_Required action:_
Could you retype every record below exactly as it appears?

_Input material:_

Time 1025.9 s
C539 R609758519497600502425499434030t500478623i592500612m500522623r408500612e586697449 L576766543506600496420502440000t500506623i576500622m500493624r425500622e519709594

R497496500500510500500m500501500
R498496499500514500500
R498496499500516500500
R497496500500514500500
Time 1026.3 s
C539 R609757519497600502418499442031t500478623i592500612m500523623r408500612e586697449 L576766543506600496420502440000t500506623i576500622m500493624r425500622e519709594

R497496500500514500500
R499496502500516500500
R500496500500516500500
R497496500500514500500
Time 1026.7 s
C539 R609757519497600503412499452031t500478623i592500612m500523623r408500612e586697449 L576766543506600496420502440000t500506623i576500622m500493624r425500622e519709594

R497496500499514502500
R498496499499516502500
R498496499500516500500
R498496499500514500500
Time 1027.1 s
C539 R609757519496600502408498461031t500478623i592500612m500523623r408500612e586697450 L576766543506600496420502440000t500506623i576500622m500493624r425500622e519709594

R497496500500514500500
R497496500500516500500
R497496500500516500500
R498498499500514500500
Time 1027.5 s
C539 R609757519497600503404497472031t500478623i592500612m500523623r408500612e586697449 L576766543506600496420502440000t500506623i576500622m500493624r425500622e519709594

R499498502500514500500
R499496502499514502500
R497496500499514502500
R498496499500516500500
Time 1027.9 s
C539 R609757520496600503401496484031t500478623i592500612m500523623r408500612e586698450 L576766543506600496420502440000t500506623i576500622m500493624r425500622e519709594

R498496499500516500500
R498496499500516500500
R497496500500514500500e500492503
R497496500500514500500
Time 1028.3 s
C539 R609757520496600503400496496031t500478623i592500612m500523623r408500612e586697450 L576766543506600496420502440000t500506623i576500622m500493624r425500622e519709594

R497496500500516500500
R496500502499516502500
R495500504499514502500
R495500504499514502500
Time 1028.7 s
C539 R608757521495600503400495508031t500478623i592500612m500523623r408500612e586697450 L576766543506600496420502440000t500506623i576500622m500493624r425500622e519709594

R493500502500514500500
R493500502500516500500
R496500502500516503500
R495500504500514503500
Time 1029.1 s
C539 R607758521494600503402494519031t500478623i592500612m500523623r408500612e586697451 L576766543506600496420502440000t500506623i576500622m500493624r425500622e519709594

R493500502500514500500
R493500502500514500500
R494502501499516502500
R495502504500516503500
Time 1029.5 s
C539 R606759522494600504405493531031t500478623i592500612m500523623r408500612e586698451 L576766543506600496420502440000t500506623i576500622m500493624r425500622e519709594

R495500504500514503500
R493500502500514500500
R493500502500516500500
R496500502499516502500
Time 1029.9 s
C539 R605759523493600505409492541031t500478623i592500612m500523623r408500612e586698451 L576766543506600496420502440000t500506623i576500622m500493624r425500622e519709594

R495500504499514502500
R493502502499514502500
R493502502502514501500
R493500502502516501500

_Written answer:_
Time 1025.9 s
C539 R609758519497600502425499434030t500478623i592500612m500522623r408500612e586697449 L576766543506600496420502440000t500506623i576500622m500493624r425500622e519709594

R497496500500510500500m500501500
R498496499500514500500
R498496499500516500500
R497496500500514500500
Time 1026.3 s
C539 R609757519497600502418499442031t500478623i592500612m500523623r408500612e586697449 L576766543506600496420502440000t500506623i576500622m500493624r425500622e519709594

R497496500500514500500
R499496502500516500500
R500496500500516500500
R497496500500514500500
Time 1026.7 s
C539 R609757519497600503412499452031t500478623i592500612m500523623r408500612e586697449 L576766543506600496420502440000t500506623i576500622m500493624r425500622e519709594

R497496500499514502500
R498496499499516502500
R498496499500516500500
R498496499500514500500
Time 1027.1 s
C539 R609757519496600502408498461031t500478623i592500612m500523623r408500612e586697450 L576766543506600496420502440000t500506623i576500622m500493624r425500622e519709594

R497496500500514500500
R497496500500516500500
R497496500500516500500
R498498499500514500500
Time 1027.5 s
C539 R609757519497600503404497472031t500478623i592500612m500523623r408500612e586697449 L576766543506600496420502440000t500506623i576500622m500493624r425500622e519709594

R499498502500514500500
R499496502499514502500
R497496500499514502500
R498496499500516500500
Time 1027.9 s
C539 R609757520496600503401496484031t500478623i592500612m500523623r408500612e586698450 L576766543506600496420502440000t500506623i576500622m500493624r425500622e519709594

R498496499500516500500
R498496499500516500500
R497496500500514500500e500492503
R497496500500514500500
Time 1028.3 s
C539 R609757520496600503400496496031t500478623i592500612m500523623r408500612e586697450 L576766543506600496420502440000t500506623i576500622m500493624r425500622e519709594

R497496500500516500500
R496500502499516502500
R495500504499514502500
R495500504499514502500
Time 1028.7 s
C539 R608757521495600503400495508031t500478623i592500612m500523623r408500612e586697450 L576766543506600496420502440000t500506623i576500622m500493624r425500622e519709594

R493500502500514500500
R493500502500516500500
R496500502500516503500
R495500504500514503500
Time 1029.1 s
C539 R607758521494600503402494519031t500478623i592500612m500523623r408500612e586697451 L576766543506600496420502440000t500506623i576500622m500493624r425500622e519709594

R493500502500514500500
R493500502500514500500
R494502501499516502500
R495502504500516503500
Time 1029.5 s
C539 R606759522494600504405493531031t500478623i592500612m500523623r408500612e586698451 L576766543506600496420502440000t500506623i576500622m500493624r425500622e519709594

R495500504500514503500
R493500502500514500500
R493500502500516500500
R496500502499516502500
Time 1029.9 s
C539 R605759523493600505409492541031t500478623i592500612m500523623r408500612e586698451 L576766543506600496420502440000t500506623i576500622m500493624r425500622e519709594

R495500504499514502500
R493502502499514502500
R493502502502514501500
R493500502502516501500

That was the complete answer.